Article / Updated 03-26-2016

If you use binoculars for your stargazing, you need to get them into focus before you begin. Once your binoculars are focused, the stars you see should look incredibly sharp. You can focus most binoculars in the same way. Just follow this simple step-by-step guide: Adjust the separation between the two eyepiece lenses so that they’re at the same spacing as the distance between your pupils, called the interpupillary distance. You can usually adjust the separation by holding both halves of the binoculars and physically twisting them apart or together. Point your binoculars at something bright but distant. A planet or a bright star like Sirius or Canopus works well. Have a quick look through. You never know; they may already be in focus! Close the eye that looks through the eyepiece with an independent focus. You may find it easier to put the eyepiece lens-cap back on so that you don’t have to squint. Adjust the focus until your target looks sharp for your left eye. Use the focus ring normally found at the top of the binoculars on the bridge between both halves.
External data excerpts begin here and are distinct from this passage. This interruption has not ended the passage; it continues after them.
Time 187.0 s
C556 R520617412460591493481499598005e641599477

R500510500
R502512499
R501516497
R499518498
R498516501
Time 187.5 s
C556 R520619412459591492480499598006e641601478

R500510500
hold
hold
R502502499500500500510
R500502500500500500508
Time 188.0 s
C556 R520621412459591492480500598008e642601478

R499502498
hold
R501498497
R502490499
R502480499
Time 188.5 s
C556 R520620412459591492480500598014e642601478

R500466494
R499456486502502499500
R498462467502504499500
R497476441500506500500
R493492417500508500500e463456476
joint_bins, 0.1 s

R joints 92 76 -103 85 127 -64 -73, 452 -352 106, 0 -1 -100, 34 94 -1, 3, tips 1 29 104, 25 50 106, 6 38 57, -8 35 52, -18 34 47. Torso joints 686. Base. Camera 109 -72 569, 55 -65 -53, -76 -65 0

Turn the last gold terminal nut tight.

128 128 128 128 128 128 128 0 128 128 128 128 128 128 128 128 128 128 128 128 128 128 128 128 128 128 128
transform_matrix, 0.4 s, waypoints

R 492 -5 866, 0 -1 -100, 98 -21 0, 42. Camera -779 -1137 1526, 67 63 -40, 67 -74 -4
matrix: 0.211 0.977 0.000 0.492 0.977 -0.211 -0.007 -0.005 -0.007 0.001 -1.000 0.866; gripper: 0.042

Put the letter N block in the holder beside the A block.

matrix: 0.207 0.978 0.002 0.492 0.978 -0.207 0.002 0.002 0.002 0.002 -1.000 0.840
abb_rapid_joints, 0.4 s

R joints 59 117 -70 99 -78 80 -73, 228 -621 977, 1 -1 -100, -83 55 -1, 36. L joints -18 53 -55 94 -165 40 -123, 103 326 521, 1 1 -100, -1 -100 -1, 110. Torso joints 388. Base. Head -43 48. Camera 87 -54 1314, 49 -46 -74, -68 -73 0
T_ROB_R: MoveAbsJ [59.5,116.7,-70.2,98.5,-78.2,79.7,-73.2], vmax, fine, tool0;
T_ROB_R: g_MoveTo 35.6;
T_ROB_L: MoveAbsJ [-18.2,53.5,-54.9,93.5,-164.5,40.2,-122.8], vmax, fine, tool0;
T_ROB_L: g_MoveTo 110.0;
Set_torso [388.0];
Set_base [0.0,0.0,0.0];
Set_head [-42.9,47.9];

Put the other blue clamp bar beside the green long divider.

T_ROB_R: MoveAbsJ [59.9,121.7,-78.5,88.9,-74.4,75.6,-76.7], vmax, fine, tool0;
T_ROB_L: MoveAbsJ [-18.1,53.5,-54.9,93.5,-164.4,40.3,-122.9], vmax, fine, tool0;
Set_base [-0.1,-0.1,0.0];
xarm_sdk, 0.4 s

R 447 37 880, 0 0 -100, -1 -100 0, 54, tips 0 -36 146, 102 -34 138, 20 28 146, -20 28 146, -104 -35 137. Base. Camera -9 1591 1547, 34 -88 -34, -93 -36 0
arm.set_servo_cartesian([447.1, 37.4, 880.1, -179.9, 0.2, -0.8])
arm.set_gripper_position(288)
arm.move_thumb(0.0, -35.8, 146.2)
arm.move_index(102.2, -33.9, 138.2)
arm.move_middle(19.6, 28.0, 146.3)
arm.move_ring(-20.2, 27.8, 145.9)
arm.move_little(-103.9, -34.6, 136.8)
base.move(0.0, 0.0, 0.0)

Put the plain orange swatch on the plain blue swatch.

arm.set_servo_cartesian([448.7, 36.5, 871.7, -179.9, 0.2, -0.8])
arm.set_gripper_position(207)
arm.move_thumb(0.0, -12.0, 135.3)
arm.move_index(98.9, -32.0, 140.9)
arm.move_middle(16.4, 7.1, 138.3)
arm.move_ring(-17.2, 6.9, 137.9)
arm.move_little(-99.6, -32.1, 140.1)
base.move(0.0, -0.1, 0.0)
Close your left eye and open your right eye (or swap the eyepiece cap onto the other side) and adjust the focus for your right eye using the eyepiece focus, called the dioptre corrector. The dioptre corrector is for people who have two eyes of slightly different strengths. You’re now good to go, but keep in mind that everyone’s eyes are different. If someone else uses your binoculars, you may have to repeat the focusing process to get them back in focus for your eyes.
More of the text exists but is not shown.